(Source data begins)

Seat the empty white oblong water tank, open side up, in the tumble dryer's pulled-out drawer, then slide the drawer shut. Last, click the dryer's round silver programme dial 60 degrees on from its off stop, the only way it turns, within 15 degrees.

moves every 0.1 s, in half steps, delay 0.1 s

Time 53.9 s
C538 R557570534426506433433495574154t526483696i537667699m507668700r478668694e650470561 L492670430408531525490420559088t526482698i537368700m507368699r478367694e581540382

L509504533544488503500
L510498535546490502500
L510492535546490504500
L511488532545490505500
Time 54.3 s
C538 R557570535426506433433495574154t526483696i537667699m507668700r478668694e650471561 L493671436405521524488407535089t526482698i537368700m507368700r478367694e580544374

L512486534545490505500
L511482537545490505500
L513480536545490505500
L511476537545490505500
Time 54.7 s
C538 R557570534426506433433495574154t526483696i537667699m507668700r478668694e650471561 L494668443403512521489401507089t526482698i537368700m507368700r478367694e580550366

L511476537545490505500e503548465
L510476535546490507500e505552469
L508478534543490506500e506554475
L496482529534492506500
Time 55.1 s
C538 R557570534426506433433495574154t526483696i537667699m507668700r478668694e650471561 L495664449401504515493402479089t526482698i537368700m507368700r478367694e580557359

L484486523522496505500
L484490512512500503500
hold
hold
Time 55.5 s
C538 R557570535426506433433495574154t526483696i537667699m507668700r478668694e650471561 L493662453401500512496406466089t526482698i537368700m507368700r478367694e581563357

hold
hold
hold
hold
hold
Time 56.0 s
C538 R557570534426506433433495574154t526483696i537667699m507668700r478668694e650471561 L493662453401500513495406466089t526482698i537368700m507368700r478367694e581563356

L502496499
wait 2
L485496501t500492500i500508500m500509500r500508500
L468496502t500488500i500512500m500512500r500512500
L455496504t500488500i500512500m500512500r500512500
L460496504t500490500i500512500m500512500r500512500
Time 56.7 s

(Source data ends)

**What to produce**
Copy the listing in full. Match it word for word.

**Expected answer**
Seat the empty white oblong water tank, open side up, in the tumble dryer's pulled-out drawer, then slide the drawer shut. Last, click the dryer's round silver programme dial 60 degrees on from its off stop, the only way it turns, within 15 degrees.

moves every 0.1 s, in half steps, delay 0.1 s

Time 53.9 s
C538 R557570534426506433433495574154t526483696i537667699m507668700r478668694e650470561 L492670430408531525490420559088t526482698i537368700m507368699r478367694e581540382

L509504533544488503500
L510498535546490502500
L510492535546490504500
L511488532545490505500
Time 54.3 s
C538 R557570535426506433433495574154t526483696i537667699m507668700r478668694e650471561 L493671436405521524488407535089t526482698i537368700m507368700r478367694e580544374

L512486534545490505500
L511482537545490505500
L513480536545490505500
L511476537545490505500
Time 54.7 s
C538 R557570534426506433433495574154t526483696i537667699m507668700r478668694e650471561 L494668443403512521489401507089t526482698i537368700m507368700r478367694e580550366

L511476537545490505500e503548465
L510476535546490507500e505552469
L508478534543490506500e506554475
L496482529534492506500
Time 55.1 s
C538 R557570534426506433433495574154t526483696i537667699m507668700r478668694e650471561 L495664449401504515493402479089t526482698i537368700m507368700r478367694e580557359

L484486523522496505500
L484490512512500503500
hold
hold
Time 55.5 s
C538 R557570535426506433433495574154t526483696i537667699m507668700r478668694e650471561 L493662453401500512496406466089t526482698i537368700m507368700r478367694e581563357

hold
hold
hold
hold
hold
Time 56.0 s
C538 R557570534426506433433495574154t526483696i537667699m507668700r478668694e650471561 L493662453401500513495406466089t526482698i537368700m507368700r478367694e581563356

L502496499
wait 2
L485496501t500492500i500508500m500509500r500508500
L468496502t500488500i500512500m500512500r500512500
L455496504t500488500i500512500m500512500r500512500
L460496504t500490500i500512500m500512500r500512500
Time 56.7 s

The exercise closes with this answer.